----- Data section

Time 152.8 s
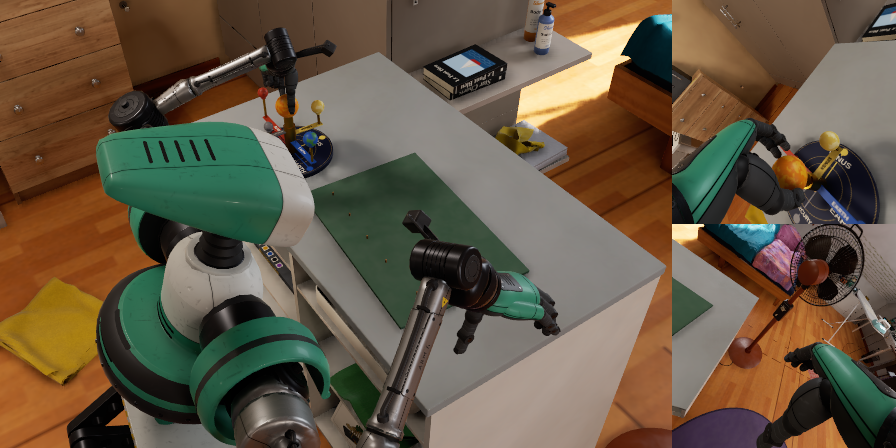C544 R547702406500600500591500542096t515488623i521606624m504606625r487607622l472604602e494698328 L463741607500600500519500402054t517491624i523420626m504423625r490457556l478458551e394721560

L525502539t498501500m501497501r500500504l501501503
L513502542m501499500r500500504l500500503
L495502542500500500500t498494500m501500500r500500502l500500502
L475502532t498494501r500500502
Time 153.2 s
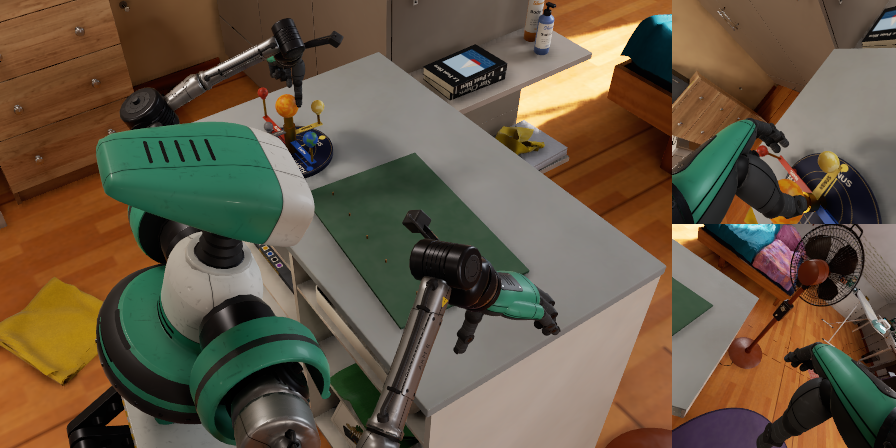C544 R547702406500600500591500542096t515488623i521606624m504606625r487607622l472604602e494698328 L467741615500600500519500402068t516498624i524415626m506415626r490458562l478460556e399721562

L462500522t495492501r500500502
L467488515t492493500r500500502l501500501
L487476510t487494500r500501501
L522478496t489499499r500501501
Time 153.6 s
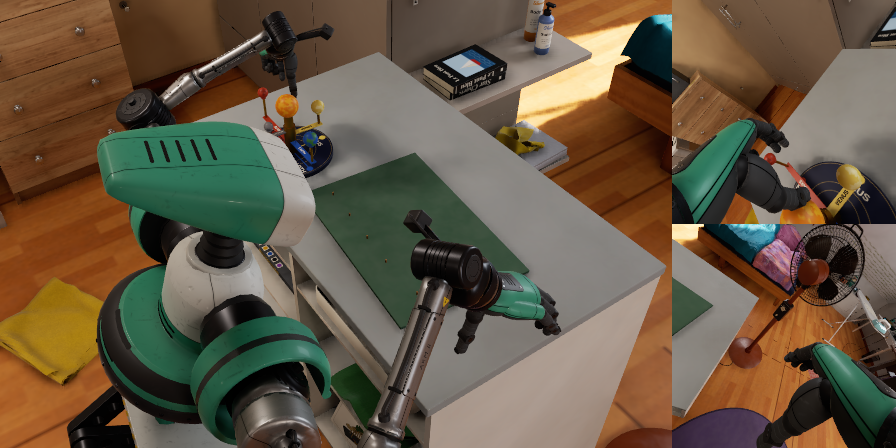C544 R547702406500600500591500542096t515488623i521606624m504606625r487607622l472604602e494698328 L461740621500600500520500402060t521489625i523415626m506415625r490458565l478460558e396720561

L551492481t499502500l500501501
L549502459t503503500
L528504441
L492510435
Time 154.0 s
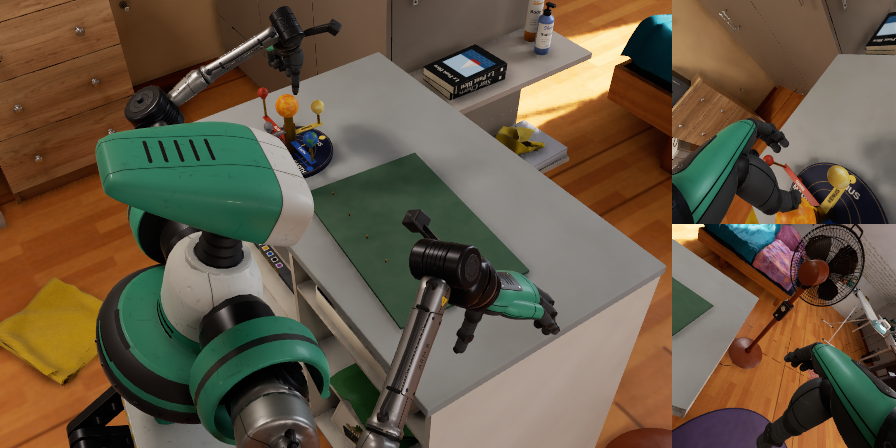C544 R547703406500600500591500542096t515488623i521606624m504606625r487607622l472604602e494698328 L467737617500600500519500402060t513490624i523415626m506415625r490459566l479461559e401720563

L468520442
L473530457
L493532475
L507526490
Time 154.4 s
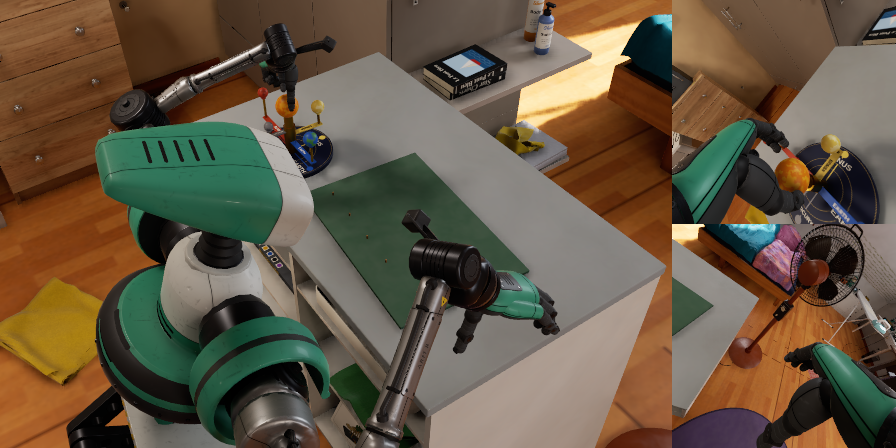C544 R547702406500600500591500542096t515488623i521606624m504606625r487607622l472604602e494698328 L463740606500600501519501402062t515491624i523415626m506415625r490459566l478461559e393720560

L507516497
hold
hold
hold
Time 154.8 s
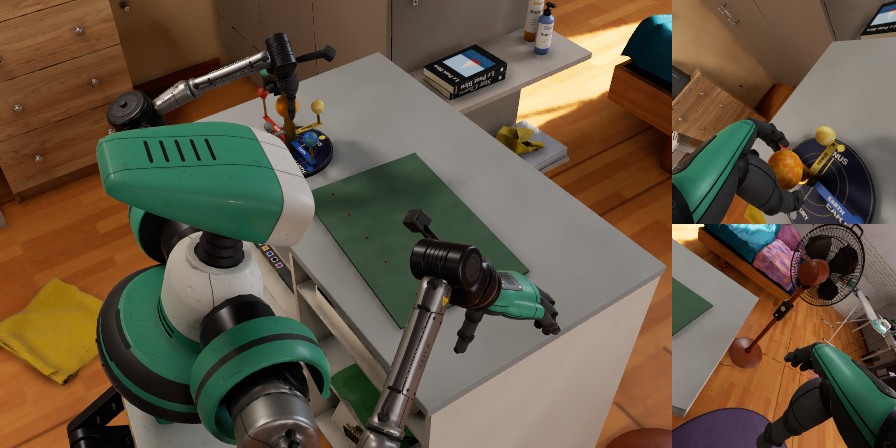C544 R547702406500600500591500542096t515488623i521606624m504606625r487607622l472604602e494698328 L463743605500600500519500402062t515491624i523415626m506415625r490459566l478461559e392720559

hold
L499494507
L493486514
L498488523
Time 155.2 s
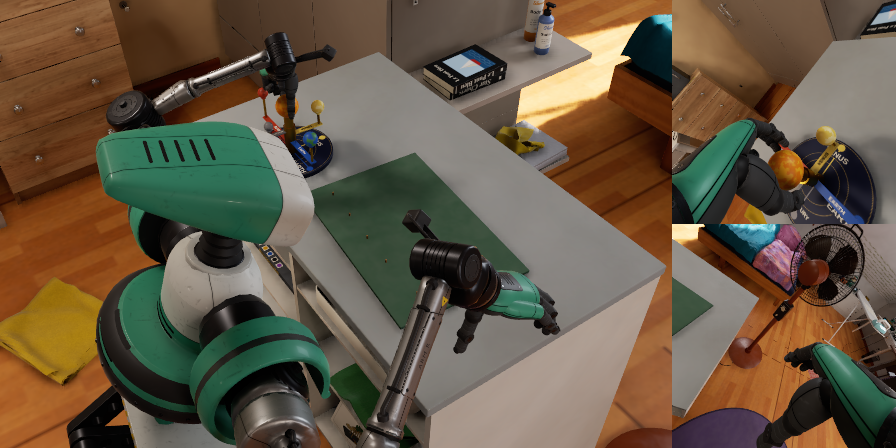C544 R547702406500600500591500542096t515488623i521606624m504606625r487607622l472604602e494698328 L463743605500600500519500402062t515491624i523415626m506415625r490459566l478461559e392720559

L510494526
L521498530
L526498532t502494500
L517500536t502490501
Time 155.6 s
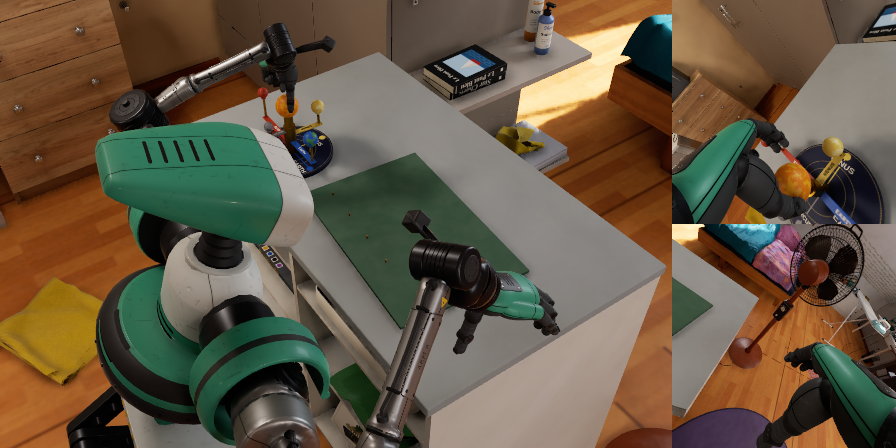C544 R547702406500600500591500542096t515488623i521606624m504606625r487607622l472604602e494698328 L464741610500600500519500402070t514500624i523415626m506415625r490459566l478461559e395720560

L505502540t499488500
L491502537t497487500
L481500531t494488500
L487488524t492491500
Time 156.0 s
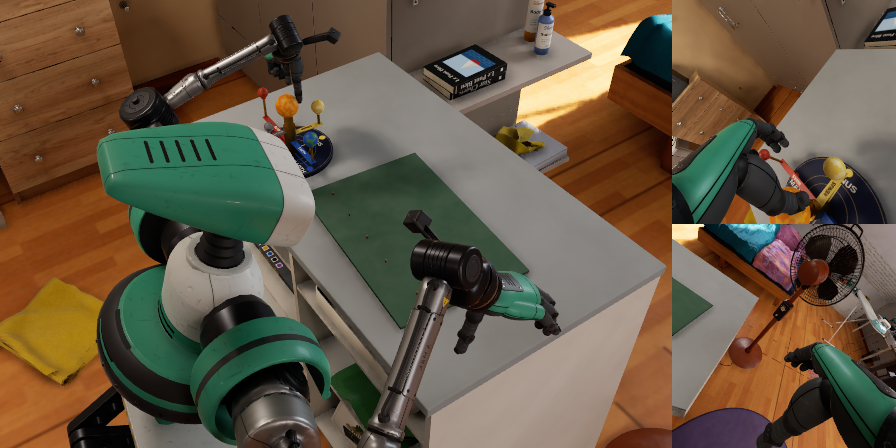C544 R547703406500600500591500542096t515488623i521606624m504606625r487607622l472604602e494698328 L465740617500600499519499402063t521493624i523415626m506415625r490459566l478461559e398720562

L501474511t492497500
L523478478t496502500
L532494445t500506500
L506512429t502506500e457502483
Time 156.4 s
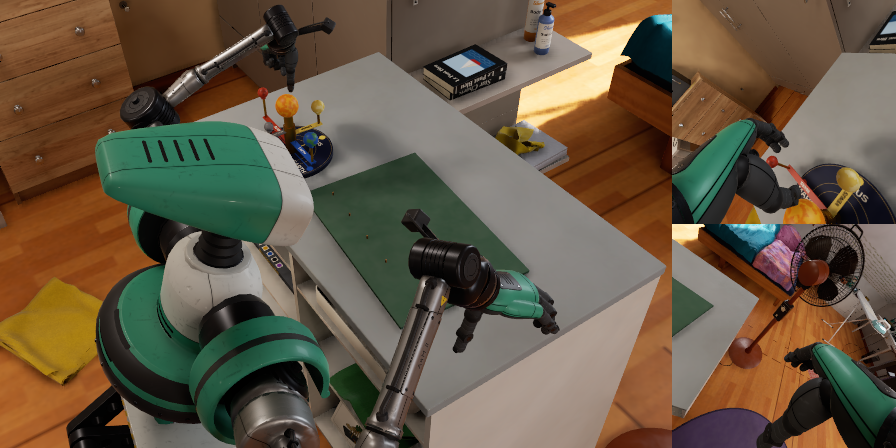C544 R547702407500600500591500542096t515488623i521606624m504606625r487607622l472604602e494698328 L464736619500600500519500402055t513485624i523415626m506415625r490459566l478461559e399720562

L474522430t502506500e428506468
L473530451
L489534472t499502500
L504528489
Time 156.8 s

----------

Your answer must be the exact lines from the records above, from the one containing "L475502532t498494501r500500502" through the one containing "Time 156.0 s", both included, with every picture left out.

L475502532t498494501r500500502
Time 153.2 s
C544 R547702406500600500591500542096t515488623i521606624m504606625r487607622l472604602e494698328 L467741615500600500519500402068t516498624i524415626m506415626r490458562l478460556e399721562

L462500522t495492501r500500502
L467488515t492493500r500500502l501500501
L487476510t487494500r500501501
L522478496t489499499r500501501
Time 153.6 s
C544 R547702406500600500591500542096t515488623i521606624m504606625r487607622l472604602e494698328 L461740621500600500520500402060t521489625i523415626m506415625r490458565l478460558e396720561

L551492481t499502500l500501501
L549502459t503503500
L528504441
L492510435
Time 154.0 s
C544 R547703406500600500591500542096t515488623i521606624m504606625r487607622l472604602e494698328 L467737617500600500519500402060t513490624i523415626m506415625r490459566l479461559e401720563

L468520442
L473530457
L493532475
L507526490
Time 154.4 s
C544 R547702406500600500591500542096t515488623i521606624m504606625r487607622l472604602e494698328 L463740606500600501519501402062t515491624i523415626m506415625r490459566l478461559e393720560

L507516497
hold
hold
hold
Time 154.8 s
C544 R547702406500600500591500542096t515488623i521606624m504606625r487607622l472604602e494698328 L463743605500600500519500402062t515491624i523415626m506415625r490459566l478461559e392720559

hold
L499494507
L493486514
L498488523
Time 155.2 s
C544 R547702406500600500591500542096t515488623i521606624m504606625r487607622l472604602e494698328 L463743605500600500519500402062t515491624i523415626m506415625r490459566l478461559e392720559

L510494526
L521498530
L526498532t502494500
L517500536t502490501
Time 155.6 s
C544 R547702406500600500591500542096t515488623i521606624m504606625r487607622l472604602e494698328 L464741610500600500519500402070t514500624i523415626m506415625r490459566l478461559e395720560

L505502540t499488500
L491502537t497487500
L481500531t494488500
L487488524t492491500
Time 156.0 s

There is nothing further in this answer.